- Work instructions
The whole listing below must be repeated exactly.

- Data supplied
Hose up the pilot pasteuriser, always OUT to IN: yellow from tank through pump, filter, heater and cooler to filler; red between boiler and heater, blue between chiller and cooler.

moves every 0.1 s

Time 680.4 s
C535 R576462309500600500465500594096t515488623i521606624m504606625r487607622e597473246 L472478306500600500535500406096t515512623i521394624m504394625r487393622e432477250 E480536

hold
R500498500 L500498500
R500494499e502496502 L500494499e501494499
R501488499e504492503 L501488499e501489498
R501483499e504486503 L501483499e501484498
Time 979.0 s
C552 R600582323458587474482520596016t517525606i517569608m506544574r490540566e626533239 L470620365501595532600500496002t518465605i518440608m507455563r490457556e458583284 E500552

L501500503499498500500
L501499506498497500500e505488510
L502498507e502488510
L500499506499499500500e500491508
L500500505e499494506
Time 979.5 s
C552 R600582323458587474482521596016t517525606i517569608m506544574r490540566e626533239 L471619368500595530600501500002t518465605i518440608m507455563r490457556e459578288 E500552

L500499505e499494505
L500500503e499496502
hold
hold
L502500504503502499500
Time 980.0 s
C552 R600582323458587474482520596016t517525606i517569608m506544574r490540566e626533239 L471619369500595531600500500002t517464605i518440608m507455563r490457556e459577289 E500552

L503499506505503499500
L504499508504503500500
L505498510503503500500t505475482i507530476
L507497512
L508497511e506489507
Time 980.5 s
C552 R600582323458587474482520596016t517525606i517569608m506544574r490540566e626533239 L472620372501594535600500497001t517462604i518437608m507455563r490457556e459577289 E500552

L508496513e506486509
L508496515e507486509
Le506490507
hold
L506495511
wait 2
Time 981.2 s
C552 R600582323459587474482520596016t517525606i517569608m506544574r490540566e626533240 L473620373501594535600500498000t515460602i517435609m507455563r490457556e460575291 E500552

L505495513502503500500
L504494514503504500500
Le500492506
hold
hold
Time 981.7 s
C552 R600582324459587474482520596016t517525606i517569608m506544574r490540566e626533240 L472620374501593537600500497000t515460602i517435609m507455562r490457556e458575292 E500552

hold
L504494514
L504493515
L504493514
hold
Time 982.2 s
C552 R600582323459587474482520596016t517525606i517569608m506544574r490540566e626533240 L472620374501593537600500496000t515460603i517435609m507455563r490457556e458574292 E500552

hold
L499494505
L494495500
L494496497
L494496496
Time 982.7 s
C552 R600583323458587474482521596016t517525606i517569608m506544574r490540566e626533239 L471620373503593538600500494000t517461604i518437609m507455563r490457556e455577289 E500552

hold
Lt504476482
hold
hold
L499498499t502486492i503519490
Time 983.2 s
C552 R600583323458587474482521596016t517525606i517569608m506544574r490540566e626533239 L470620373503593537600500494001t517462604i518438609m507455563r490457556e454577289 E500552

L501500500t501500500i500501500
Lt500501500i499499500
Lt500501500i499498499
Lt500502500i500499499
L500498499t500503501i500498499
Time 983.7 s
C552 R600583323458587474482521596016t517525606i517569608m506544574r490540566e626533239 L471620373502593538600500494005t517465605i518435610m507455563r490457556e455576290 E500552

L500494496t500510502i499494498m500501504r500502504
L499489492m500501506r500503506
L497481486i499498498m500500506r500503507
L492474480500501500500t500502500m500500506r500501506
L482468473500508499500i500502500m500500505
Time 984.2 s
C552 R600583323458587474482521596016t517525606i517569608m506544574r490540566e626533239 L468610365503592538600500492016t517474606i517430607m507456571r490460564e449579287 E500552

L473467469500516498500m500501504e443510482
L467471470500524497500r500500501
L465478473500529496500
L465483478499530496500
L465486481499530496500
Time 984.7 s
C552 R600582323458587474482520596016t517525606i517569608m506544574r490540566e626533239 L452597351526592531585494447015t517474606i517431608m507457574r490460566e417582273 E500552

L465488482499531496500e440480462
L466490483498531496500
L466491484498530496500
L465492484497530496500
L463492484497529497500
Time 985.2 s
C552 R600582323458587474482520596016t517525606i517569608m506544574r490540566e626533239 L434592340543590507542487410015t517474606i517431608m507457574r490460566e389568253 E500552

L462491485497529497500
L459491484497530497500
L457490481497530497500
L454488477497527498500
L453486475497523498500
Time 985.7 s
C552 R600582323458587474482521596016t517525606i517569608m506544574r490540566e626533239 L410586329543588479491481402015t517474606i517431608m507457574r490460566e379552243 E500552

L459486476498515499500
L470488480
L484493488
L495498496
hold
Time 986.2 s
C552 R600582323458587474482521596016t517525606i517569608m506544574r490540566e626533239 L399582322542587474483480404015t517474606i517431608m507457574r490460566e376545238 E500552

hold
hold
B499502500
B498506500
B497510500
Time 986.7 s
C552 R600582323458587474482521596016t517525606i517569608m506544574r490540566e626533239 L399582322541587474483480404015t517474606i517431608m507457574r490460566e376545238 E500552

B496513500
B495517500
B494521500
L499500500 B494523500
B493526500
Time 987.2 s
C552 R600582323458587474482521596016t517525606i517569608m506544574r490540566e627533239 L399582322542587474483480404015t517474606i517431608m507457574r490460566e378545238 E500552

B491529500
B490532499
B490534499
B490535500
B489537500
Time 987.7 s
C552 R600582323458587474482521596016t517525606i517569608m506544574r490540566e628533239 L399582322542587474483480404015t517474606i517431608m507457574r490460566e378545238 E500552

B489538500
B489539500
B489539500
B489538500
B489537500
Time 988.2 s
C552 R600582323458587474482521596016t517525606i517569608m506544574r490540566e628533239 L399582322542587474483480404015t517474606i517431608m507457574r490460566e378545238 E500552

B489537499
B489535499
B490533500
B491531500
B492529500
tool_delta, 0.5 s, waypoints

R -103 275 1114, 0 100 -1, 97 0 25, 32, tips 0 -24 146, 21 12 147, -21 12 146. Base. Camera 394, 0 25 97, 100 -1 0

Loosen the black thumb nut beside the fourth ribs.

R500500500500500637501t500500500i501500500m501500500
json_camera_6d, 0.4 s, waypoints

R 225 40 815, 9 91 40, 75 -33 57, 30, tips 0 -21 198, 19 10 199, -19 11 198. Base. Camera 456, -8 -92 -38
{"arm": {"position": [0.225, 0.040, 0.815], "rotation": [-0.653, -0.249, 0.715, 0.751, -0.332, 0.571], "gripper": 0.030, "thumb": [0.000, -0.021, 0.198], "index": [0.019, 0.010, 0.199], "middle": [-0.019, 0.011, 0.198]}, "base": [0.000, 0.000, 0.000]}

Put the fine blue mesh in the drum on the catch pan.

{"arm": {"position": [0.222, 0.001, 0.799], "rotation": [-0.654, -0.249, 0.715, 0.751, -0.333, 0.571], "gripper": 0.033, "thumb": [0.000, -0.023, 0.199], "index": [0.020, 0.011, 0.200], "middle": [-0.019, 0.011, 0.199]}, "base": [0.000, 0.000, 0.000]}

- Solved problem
Hose up the pilot pasteuriser, always OUT to IN: yellow from tank through pump, filter, heater and cooler to filler; red between boiler and heater, blue between chiller and cooler.

moves every 0.1 s

Time 680.4 s
C535 R576462309500600500465500594096t515488623i521606624m504606625r487607622e597473246 L472478306500600500535500406096t515512623i521394624m504394625r487393622e432477250 E480536

hold
R500498500 L500498500
R500494499e502496502 L500494499e501494499
R501488499e504492503 L501488499e501489498
R501483499e504486503 L501483499e501484498
Time 979.0 s
C552 R600582323458587474482520596016t517525606i517569608m506544574r490540566e626533239 L470620365501595532600500496002t518465605i518440608m507455563r490457556e458583284 E500552

L501500503499498500500
L501499506498497500500e505488510
L502498507e502488510
L500499506499499500500e500491508
L500500505e499494506
Time 979.5 s
C552 R600582323458587474482521596016t517525606i517569608m506544574r490540566e626533239 L471619368500595530600501500002t518465605i518440608m507455563r490457556e459578288 E500552

L500499505e499494505
L500500503e499496502
hold
hold
L502500504503502499500
Time 980.0 s
C552 R600582323458587474482520596016t517525606i517569608m506544574r490540566e626533239 L471619369500595531600500500002t517464605i518440608m507455563r490457556e459577289 E500552

L503499506505503499500
L504499508504503500500
L505498510503503500500t505475482i507530476
L507497512
L508497511e506489507
Time 980.5 s
C552 R600582323458587474482520596016t517525606i517569608m506544574r490540566e626533239 L472620372501594535600500497001t517462604i518437608m507455563r490457556e459577289 E500552

L508496513e506486509
L508496515e507486509
Le506490507
hold
L506495511
wait 2
Time 981.2 s
C552 R600582323459587474482520596016t517525606i517569608m506544574r490540566e626533240 L473620373501594535600500498000t515460602i517435609m507455563r490457556e460575291 E500552

L505495513502503500500
L504494514503504500500
Le500492506
hold
hold
Time 981.7 s
C552 R600582324459587474482520596016t517525606i517569608m506544574r490540566e626533240 L472620374501593537600500497000t515460602i517435609m507455562r490457556e458575292 E500552

hold
L504494514
L504493515
L504493514
hold
Time 982.2 s
C552 R600582323459587474482520596016t517525606i517569608m506544574r490540566e626533240 L472620374501593537600500496000t515460603i517435609m507455563r490457556e458574292 E500552

hold
L499494505
L494495500
L494496497
L494496496
Time 982.7 s
C552 R600583323458587474482521596016t517525606i517569608m506544574r490540566e626533239 L471620373503593538600500494000t517461604i518437609m507455563r490457556e455577289 E500552

hold
Lt504476482
hold
hold
L499498499t502486492i503519490
Time 983.2 s
C552 R600583323458587474482521596016t517525606i517569608m506544574r490540566e626533239 L470620373503593537600500494001t517462604i518438609m507455563r490457556e454577289 E500552

L501500500t501500500i500501500
Lt500501500i499499500
Lt500501500i499498499
Lt500502500i500499499
L500498499t500503501i500498499
Time 983.7 s
C552 R600583323458587474482521596016t517525606i517569608m506544574r490540566e626533239 L471620373502593538600500494005t517465605i518435610m507455563r490457556e455576290 E500552

L500494496t500510502i499494498m500501504r500502504
L499489492m500501506r500503506
L497481486i499498498m500500506r500503507
L492474480500501500500t500502500m500500506r500501506
L482468473500508499500i500502500m500500505
Time 984.2 s
C552 R600583323458587474482521596016t517525606i517569608m506544574r490540566e626533239 L468610365503592538600500492016t517474606i517430607m507456571r490460564e449579287 E500552

L473467469500516498500m500501504e443510482
L467471470500524497500r500500501
L465478473500529496500
L465483478499530496500
L465486481499530496500
Time 984.7 s
C552 R600582323458587474482520596016t517525606i517569608m506544574r490540566e626533239 L452597351526592531585494447015t517474606i517431608m507457574r490460566e417582273 E500552

L465488482499531496500e440480462
L466490483498531496500
L466491484498530496500
L465492484497530496500
L463492484497529497500
Time 985.2 s
C552 R600582323458587474482520596016t517525606i517569608m506544574r490540566e626533239 L434592340543590507542487410015t517474606i517431608m507457574r490460566e389568253 E500552

L462491485497529497500
L459491484497530497500
L457490481497530497500
L454488477497527498500
L453486475497523498500
Time 985.7 s
C552 R600582323458587474482521596016t517525606i517569608m506544574r490540566e626533239 L410586329543588479491481402015t517474606i517431608m507457574r490460566e379552243 E500552

L459486476498515499500
L470488480
L484493488
L495498496
hold
Time 986.2 s
C552 R600582323458587474482521596016t517525606i517569608m506544574r490540566e626533239 L399582322542587474483480404015t517474606i517431608m507457574r490460566e376545238 E500552

hold
hold
B499502500
B498506500
B497510500
Time 986.7 s
C552 R600582323458587474482521596016t517525606i517569608m506544574r490540566e626533239 L399582322541587474483480404015t517474606i517431608m507457574r490460566e376545238 E500552

B496513500
B495517500
B494521500
L499500500 B494523500
B493526500
Time 987.2 s
C552 R600582323458587474482521596016t517525606i517569608m506544574r490540566e627533239 L399582322542587474483480404015t517474606i517431608m507457574r490460566e378545238 E500552

B491529500
B490532499
B490534499
B490535500
B489537500
Time 987.7 s
C552 R600582323458587474482521596016t517525606i517569608m506544574r490540566e628533239 L399582322542587474483480404015t517474606i517431608m507457574r490460566e378545238 E500552

B489538500
B489539500
B489539500
B489538500
B489537500
Time 988.2 s
C552 R600582323458587474482521596016t517525606i517569608m506544574r490540566e628533239 L399582322542587474483480404015t517474606i517431608m507457574r490460566e378545238 E500552

B489537499
B489535499
B490533500
B491531500
B492529500
tool_delta, 0.5 s, waypoints

R -103 275 1114, 0 100 -1, 97 0 25, 32, tips 0 -24 146, 21 12 147, -21 12 146. Base. Camera 394, 0 25 97, 100 -1 0

Loosen the black thumb nut beside the fourth ribs.

R500500500500500637501t500500500i501500500m501500500
json_camera_6d, 0.4 s, waypoints

R 225 40 815, 9 91 40, 75 -33 57, 30, tips 0 -21 198, 19 10 199, -19 11 198. Base. Camera 456, -8 -92 -38
{"arm": {"position": [0.225, 0.040, 0.815], "rotation": [-0.653, -0.249, 0.715, 0.751, -0.332, 0.571], "gripper": 0.030, "thumb": [0.000, -0.021, 0.198], "index": [0.019, 0.010, 0.199], "middle": [-0.019, 0.011, 0.198]}, "base": [0.000, 0.000, 0.000]}

Put the fine blue mesh in the drum on the catch pan.

{"arm": {"position": [0.222, 0.001, 0.799], "rotation": [-0.654, -0.249, 0.715, 0.751, -0.333, 0.571], "gripper": 0.033, "thumb": [0.000, -0.023, 0.199], "index": [0.020, 0.011, 0.200], "middle": [-0.019, 0.011, 0.199]}, "base": [0.000, 0.000, 0.000]}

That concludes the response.